FireFly Space Systems, a startup space-launch company based in Austin, Texas, has officially announced its first product — a small-satellite launcher called FireFly Alpha, designed to place 400 kilograms (880 pounds) into Low Earth Orbit.
Firefly Space Systems, which also maintains a facility in Hawthorne, California, was founded by veterans of the emerging commercial space industry.
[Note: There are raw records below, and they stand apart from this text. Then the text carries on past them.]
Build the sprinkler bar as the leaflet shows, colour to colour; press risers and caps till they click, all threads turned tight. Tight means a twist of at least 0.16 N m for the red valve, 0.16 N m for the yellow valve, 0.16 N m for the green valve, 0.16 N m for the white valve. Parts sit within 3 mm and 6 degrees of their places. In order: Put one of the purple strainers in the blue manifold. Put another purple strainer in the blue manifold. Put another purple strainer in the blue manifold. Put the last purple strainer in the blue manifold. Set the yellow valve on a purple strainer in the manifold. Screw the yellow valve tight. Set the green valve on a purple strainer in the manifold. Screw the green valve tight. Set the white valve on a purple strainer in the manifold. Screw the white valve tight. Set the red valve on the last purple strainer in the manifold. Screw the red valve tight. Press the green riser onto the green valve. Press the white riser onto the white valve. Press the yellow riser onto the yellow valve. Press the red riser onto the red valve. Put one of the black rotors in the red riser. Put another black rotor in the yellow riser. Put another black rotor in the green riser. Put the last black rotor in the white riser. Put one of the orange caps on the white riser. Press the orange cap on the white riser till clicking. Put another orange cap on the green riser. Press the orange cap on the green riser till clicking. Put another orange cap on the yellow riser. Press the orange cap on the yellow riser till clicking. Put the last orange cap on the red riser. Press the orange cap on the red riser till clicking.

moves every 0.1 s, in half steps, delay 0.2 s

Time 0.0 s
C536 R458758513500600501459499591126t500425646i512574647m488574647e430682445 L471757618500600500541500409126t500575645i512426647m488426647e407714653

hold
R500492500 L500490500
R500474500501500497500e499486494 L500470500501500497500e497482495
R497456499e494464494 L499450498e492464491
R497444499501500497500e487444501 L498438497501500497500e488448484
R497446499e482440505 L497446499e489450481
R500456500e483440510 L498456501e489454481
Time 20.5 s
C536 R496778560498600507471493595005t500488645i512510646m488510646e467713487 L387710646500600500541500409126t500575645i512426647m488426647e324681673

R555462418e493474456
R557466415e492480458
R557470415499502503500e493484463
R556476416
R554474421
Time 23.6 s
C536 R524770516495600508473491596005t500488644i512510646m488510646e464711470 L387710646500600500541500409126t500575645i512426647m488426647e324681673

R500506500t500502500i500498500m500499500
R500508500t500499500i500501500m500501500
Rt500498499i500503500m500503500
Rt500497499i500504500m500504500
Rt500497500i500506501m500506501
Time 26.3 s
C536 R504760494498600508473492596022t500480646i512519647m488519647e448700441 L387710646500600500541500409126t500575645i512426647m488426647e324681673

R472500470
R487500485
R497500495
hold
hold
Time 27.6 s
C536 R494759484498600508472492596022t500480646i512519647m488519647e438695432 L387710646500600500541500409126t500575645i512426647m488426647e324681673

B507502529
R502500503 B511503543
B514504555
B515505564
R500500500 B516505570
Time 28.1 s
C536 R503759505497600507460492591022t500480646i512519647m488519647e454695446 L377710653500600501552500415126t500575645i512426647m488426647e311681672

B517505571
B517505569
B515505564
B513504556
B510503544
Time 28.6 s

CEO Thomas Markusic formerly served as vice-president of propulsion at Virgin Galactic, senior Systems engineer at Blue Origin, and principle propulsion engineer and test-site director at SpaceX.
Firefly Space Systems, which completed a seed-funding round in January, seeks to “lower the prohibitively high costs of small satellite launches to Low Earth and Sun Synchronous Orbits with the goal of revolutionizing broadband data delivery and earth observation missions.” Firefly will offer small-satellite customers dedicated launches for $8-9 million, according to Markusic.
Firefly Alpha will be a two-stage, single-core rocket. (The artist’s concept shown above is presumably a follow-on version, with two strap-on boosters). In time, Firefly Space Systems intends to evolve its launchers into reusable systems. (See Firefly Space Systems To Pursue Reusable Launcher.)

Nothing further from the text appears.